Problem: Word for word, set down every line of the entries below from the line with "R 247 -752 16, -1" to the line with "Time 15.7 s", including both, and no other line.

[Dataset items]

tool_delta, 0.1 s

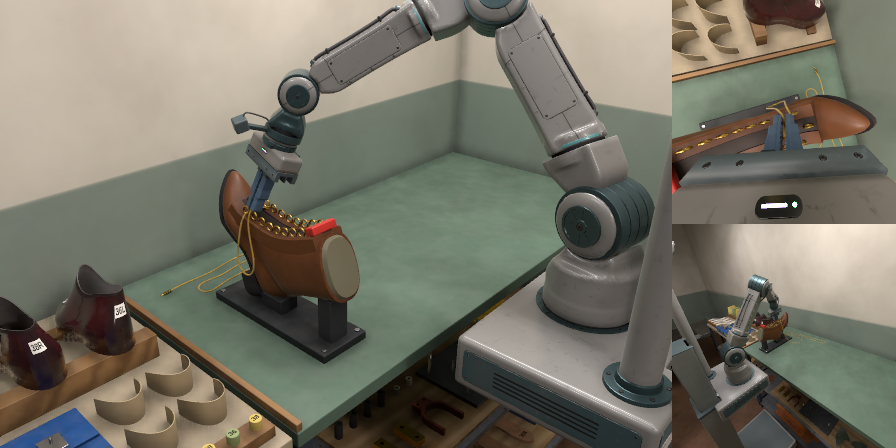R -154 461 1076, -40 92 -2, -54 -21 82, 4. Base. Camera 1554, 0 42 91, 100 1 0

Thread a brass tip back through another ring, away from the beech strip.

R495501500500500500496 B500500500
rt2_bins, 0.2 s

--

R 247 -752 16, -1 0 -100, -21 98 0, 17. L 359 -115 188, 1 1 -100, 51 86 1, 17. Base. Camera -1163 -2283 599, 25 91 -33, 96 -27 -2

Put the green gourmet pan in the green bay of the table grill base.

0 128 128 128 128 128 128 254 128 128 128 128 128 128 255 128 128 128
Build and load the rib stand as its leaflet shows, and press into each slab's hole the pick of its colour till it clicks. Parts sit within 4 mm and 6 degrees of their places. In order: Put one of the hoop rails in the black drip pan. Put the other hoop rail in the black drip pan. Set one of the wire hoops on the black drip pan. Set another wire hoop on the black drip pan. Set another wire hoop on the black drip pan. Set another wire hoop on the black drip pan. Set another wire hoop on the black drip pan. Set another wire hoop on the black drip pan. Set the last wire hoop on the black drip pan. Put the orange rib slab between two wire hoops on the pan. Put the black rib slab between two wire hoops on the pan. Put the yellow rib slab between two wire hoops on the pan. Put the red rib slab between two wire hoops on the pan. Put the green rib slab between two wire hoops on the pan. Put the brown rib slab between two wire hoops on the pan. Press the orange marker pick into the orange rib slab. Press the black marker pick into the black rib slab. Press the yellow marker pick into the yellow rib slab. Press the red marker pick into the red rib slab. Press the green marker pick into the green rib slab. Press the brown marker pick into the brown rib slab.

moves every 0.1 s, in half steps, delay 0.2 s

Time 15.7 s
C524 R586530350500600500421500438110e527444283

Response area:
R 247 -752 16, -1 0 -100, -21 98 0, 17. L 359 -115 188, 1 1 -100, 51 86 1, 17. Base. Camera -1163 -2283 599, 25 91 -33, 96 -27 -2

Put the green gourmet pan in the green bay of the table grill base.

0 128 128 128 128 128 128 254 128 128 128 128 128 128 255 128 128 128
Build and load the rib stand as its leaflet shows, and press into each slab's hole the pick of its colour till it clicks. Parts sit within 4 mm and 6 degrees of their places. In order: Put one of the hoop rails in the black drip pan. Put the other hoop rail in the black drip pan. Set one of the wire hoops on the black drip pan. Set another wire hoop on the black drip pan. Set another wire hoop on the black drip pan. Set another wire hoop on the black drip pan. Set another wire hoop on the black drip pan. Set another wire hoop on the black drip pan. Set the last wire hoop on the black drip pan. Put the orange rib slab between two wire hoops on the pan. Put the black rib slab between two wire hoops on the pan. Put the yellow rib slab between two wire hoops on the pan. Put the red rib slab between two wire hoops on the pan. Put the green rib slab between two wire hoops on the pan. Put the brown rib slab between two wire hoops on the pan. Press the orange marker pick into the orange rib slab. Press the black marker pick into the black rib slab. Press the yellow marker pick into the yellow rib slab. Press the red marker pick into the red rib slab. Press the green marker pick into the green rib slab. Press the brown marker pick into the brown rib slab.

moves every 0.1 s, in half steps, delay 0.2 s

Time 15.7 s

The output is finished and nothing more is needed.